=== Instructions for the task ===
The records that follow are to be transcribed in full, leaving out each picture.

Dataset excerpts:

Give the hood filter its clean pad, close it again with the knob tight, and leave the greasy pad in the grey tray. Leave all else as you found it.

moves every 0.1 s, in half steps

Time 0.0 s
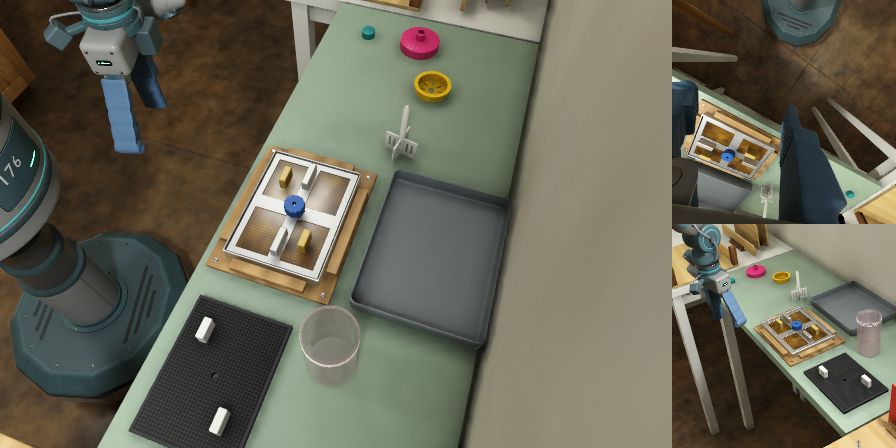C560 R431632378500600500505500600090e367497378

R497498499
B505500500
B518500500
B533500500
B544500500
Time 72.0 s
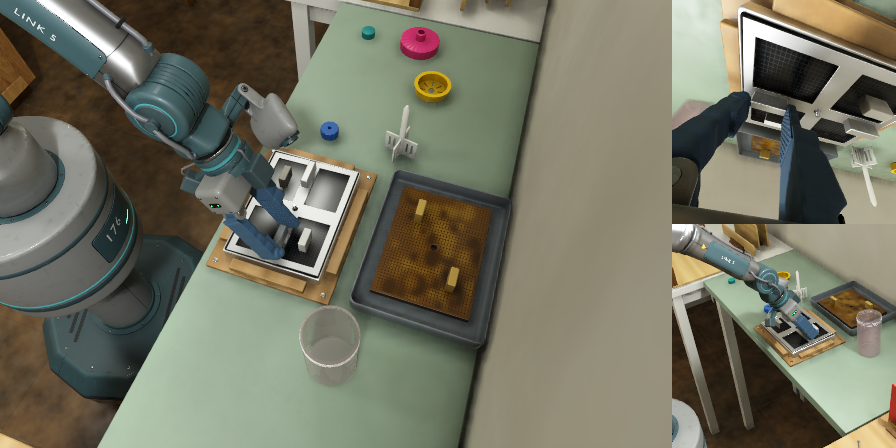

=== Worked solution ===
Give the hood filter its clean pad, close it again with the knob tight, and leave the greasy pad in the grey tray. Leave all else as you found it.

moves every 0.1 s, in half steps

Time 0.0 s
C560 R431632378500600500505500600090e367497378

R497498499
B505500500
B518500500
B533500500
B544500500
Time 72.0 s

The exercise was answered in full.